Clarke found that the majority of problems were caused outside writers. “The people causing the problem are from outside the SF/F community,” He stated. “Largely driven in by ‘side hustle’ experts making claims of easy money with ChatGPT. They are driving this and deserve some of the disdain shown to the AI developers. Our guidelines already state that we don’t want ‘AI’ written or assisted works. They don’t care. A checkbox on a form won’t stop them. They just lie.”
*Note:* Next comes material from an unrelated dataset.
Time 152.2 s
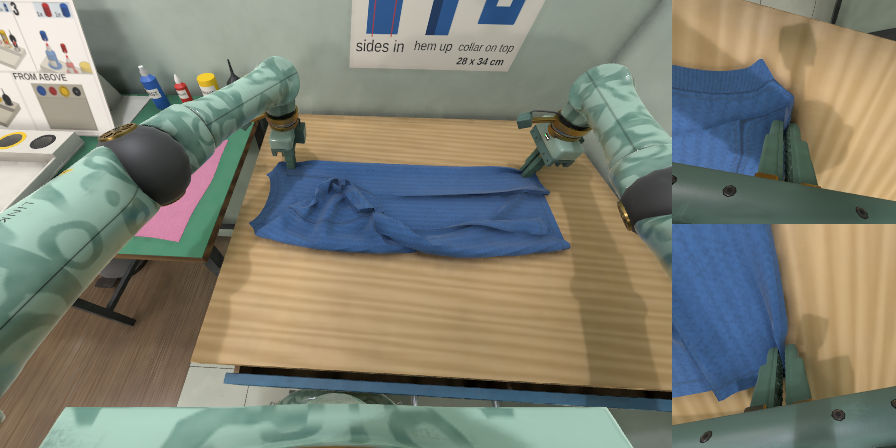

In a separate blog post Clarke explained on his website that plagiarized submissions increased after 2022. This trend continued to the point where they rose dramatically in 2023 when AI chatbots were more popular. The graph showed that only 25 submissions per month were rejected or banned for plagiarism in October. This number rose to 50 in December and then soared to 350 by February 15, 2023. A graph updated shows that this number has risen to over 500 by February 20.

Clarke acknowledged that AI submissions show obvious patterns but refused to give examples, as he didn’t want to help violators avoid detection or paint legitimate authors with too broad a brush. Clarke also acknowledged that many stories rejected were likely to have evaded AI detections or were the result of editors being cautious. Clarke noted that similar issues have been experienced by other editors of fiction platforms; this phenomenon seems to be primarily targeted at markets with higher-profile and more lucrative words.

Plagiarism is common in the arts, as well as in education. Last week, a Florida high school ChatGPT was used by students in a highly regarded academic program to cheat on essays. A Furman University philosophy professor stated that AI chatbots were the “the future” in December. Future of plagiarism.